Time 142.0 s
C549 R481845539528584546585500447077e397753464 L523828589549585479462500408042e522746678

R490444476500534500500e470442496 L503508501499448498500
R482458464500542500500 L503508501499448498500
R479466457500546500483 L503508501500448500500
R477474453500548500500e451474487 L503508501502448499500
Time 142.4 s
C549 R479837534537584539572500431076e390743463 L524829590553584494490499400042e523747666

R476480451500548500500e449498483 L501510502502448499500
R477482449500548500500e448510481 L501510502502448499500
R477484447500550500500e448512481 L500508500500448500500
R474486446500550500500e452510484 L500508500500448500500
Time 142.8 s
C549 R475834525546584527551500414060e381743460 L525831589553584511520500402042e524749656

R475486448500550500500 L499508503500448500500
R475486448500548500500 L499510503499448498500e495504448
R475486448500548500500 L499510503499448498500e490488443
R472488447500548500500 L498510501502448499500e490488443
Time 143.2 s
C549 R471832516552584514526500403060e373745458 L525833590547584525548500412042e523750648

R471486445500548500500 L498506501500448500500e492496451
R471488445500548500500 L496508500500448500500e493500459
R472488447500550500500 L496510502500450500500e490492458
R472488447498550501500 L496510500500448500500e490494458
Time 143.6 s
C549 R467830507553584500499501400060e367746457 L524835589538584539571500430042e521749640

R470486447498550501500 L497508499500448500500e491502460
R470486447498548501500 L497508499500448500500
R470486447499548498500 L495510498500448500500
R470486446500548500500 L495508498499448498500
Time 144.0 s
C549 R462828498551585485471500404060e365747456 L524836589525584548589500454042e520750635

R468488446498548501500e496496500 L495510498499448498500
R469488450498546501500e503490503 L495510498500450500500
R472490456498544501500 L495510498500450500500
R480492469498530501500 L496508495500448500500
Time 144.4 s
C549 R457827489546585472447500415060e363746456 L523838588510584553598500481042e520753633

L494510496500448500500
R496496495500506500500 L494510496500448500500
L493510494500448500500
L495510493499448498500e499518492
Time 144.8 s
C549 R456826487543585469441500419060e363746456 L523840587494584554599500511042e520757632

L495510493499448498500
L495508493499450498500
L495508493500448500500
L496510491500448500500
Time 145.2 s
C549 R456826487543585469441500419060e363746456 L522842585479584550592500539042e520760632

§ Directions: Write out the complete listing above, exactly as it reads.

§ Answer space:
Time 142.0 s
C549 R481845539528584546585500447077e397753464 L523828589549585479462500408042e522746678

R490444476500534500500e470442496 L503508501499448498500
R482458464500542500500 L503508501499448498500
R479466457500546500483 L503508501500448500500
R477474453500548500500e451474487 L503508501502448499500
Time 142.4 s
C549 R479837534537584539572500431076e390743463 L524829590553584494490499400042e523747666

R476480451500548500500e449498483 L501510502502448499500
R477482449500548500500e448510481 L501510502502448499500
R477484447500550500500e448512481 L500508500500448500500
R474486446500550500500e452510484 L500508500500448500500
Time 142.8 s
C549 R475834525546584527551500414060e381743460 L525831589553584511520500402042e524749656

R475486448500550500500 L499508503500448500500
R475486448500548500500 L499510503499448498500e495504448
R475486448500548500500 L499510503499448498500e490488443
R472488447500548500500 L498510501502448499500e490488443
Time 143.2 s
C549 R471832516552584514526500403060e373745458 L525833590547584525548500412042e523750648

R471486445500548500500 L498506501500448500500e492496451
R471488445500548500500 L496508500500448500500e493500459
R472488447500550500500 L496510502500450500500e490492458
R472488447498550501500 L496510500500448500500e490494458
Time 143.6 s
C549 R467830507553584500499501400060e367746457 L524835589538584539571500430042e521749640

R470486447498550501500 L497508499500448500500e491502460
R470486447498548501500 L497508499500448500500
R470486447499548498500 L495510498500448500500
R470486446500548500500 L495508498499448498500
Time 144.0 s
C549 R462828498551585485471500404060e365747456 L524836589525584548589500454042e520750635

R468488446498548501500e496496500 L495510498499448498500
R469488450498546501500e503490503 L495510498500450500500
R472490456498544501500 L495510498500450500500
R480492469498530501500 L496508495500448500500
Time 144.4 s
C549 R457827489546585472447500415060e363746456 L523838588510584553598500481042e520753633

L494510496500448500500
R496496495500506500500 L494510496500448500500
L493510494500448500500
L495510493499448498500e499518492
Time 144.8 s
C549 R456826487543585469441500419060e363746456 L523840587494584554599500511042e520757632

L495510493499448498500
L495508493499450498500
L495508493500448500500
L496510491500448500500
Time 145.2 s
C549 R456826487543585469441500419060e363746456 L522842585479584550592500539042e520760632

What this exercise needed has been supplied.